Are you sure you know what Regular Expressions are?

Code: Select all

preg_match_all("/<a[^>]+href=\"([^\"]+\.pdf\")/i", $HTML, $match);
User avatar
dibyendrah
Forum Contributor
Posts: 491
Joined: Wed Oct 19, 2005 5:14 am
Location: Nepal
Contact:

thanks

Post by dibyendrah »

thanks ambush commander,
Thanks for the help and comment! I'm not so good in regular expression and learning regex (PCRE and POSIX). Anyway, thanks for the help.

love,
Dibyendra
User avatar
dibyendrah
Forum Contributor
Posts: 491
Joined: Wed Oct 19, 2005 5:14 am
Location: Nepal
Contact:

Please help me to solve the problem

Post by dibyendrah »

Ambush Commander wrote:Are you sure you know what Regular Expressions are?

Code: Select all

preg_match_all("/<a[^>]+href="([^"]+\.pdf")/i", $HTML, $match);
Hello all,
I have the links to scan in this pattern

Code: Select all

preg_match_all("/<td><a[^>]+href="([^"]+\.pdf)" target="(.*)">(.*)<\/a></td><td>(.*)</td>/i", $HTML, $match);
but the above code gave the error.

Code: Select all

<tr> 
    <td><a href="http://orion.lib.virginia.edu/thdl/texts/reprints/nepali_times/Nepali_Times_268.pdf" target="_blank"># 
      268</a></td>
    <td width="42%">7 - 13 October  2005 [2.2 MB]</td>
    <td class="nodata">&nbsp;</td>
    <td class="nodata">&nbsp;</td>
  </tr>
I have to get the link inside href ="" and link name between<a></a> from the first cell <td><a href="http://orion.lib.virginia.edu/thdl/text ... es_268.pdf" target="_blank">#
268</a></td>. Also, I have to extract the pdf create date [size] in second cell <td width="42%">7 - 13 October 2005 [2.2 MB]</td>.
width in the second cell is optional and may not come.
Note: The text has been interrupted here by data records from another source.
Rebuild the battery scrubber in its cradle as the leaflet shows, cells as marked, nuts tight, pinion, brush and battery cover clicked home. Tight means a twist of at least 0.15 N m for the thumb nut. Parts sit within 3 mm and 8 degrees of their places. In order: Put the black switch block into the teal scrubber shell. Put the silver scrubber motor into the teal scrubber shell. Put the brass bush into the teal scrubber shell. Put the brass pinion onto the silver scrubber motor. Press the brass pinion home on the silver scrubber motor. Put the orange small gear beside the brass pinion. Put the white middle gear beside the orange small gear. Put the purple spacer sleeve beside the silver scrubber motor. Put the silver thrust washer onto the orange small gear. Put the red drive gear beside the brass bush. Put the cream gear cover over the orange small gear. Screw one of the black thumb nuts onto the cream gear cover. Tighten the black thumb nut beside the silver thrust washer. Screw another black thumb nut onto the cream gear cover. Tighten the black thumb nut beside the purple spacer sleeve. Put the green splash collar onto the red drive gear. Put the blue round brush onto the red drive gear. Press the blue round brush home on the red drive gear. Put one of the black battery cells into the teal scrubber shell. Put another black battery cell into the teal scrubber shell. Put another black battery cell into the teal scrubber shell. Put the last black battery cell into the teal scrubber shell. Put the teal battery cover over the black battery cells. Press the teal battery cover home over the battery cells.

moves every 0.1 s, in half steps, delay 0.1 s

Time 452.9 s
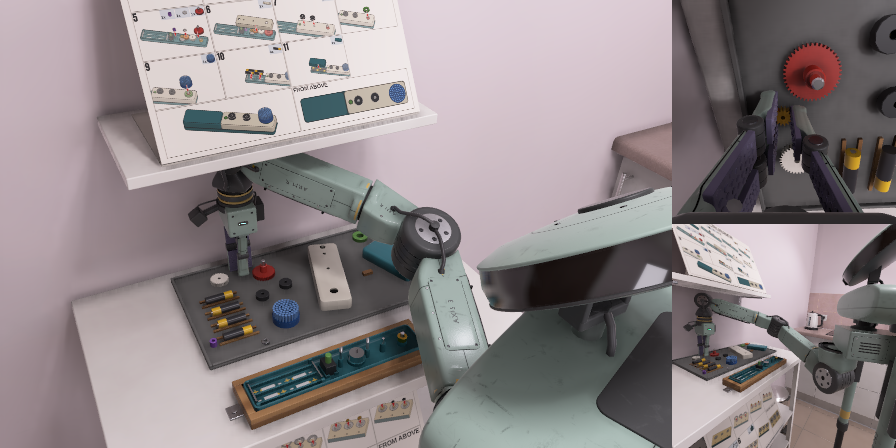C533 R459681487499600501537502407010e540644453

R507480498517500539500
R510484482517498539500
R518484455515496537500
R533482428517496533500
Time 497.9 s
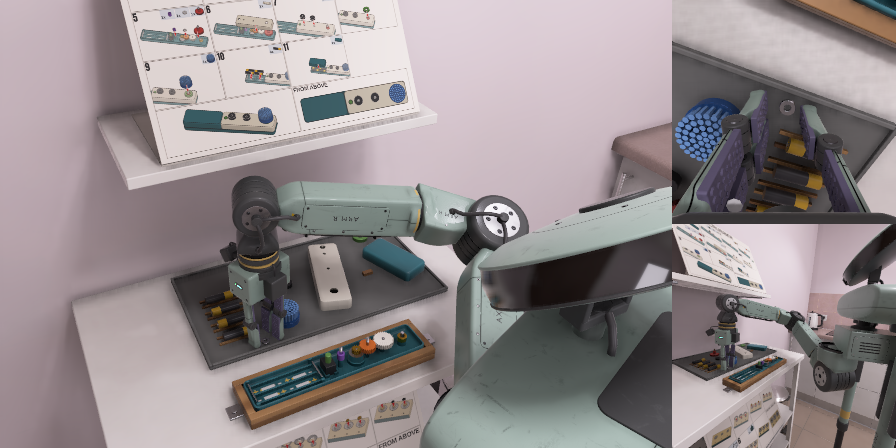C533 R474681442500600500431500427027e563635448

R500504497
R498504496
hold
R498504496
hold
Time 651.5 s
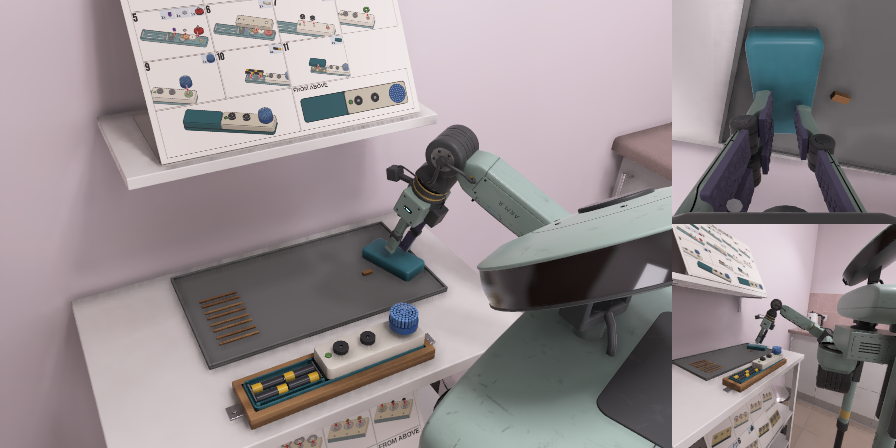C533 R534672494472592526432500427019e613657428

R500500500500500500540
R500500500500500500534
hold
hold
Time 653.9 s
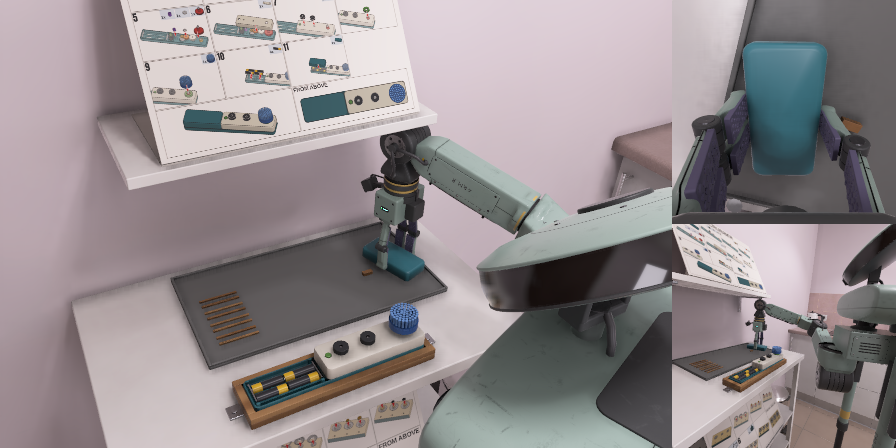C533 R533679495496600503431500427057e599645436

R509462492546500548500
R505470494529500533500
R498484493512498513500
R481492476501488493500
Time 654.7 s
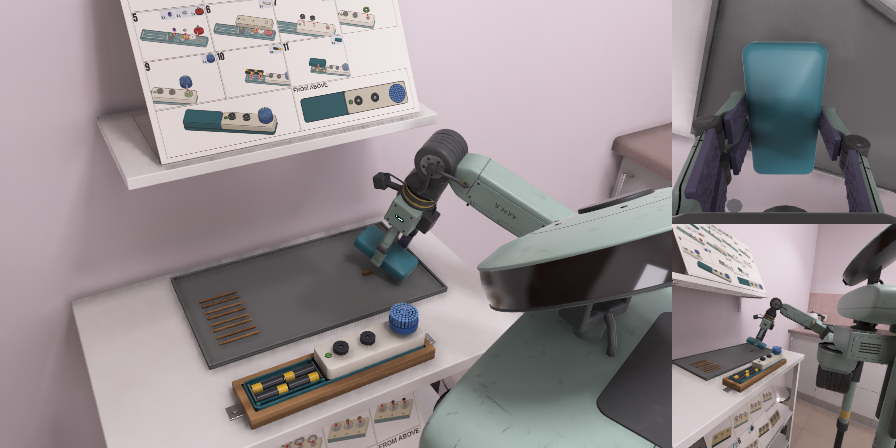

Please help me to solve this problem.

With best regards,
Dibyendra
User avatar
dibyendrah
Forum Contributor
Posts: 491
Joined: Wed Oct 19, 2005 5:14 am
Location: Nepal
Contact:

URL to scan pdf

Post by dibyendrah »

The url that I'm trying to scan the pdf link is :
http://www.digitalhimalaya.com/collecti ... /index.php

I want to to extract links and link nam from each first cell and link info from each second cell in the row.

Code: Select all

$pattern = "/<a[^>]+href=\"([^\"]+\.pdf)\" target=\"_blank\">(.*)/i";
this pattern finds the links but the problem is that <a href=""></a> is not in the same line. Can we match the link having the
link inside href and link name inside <a href="link">link name</a> even if closing tag of <a> is not in the same line?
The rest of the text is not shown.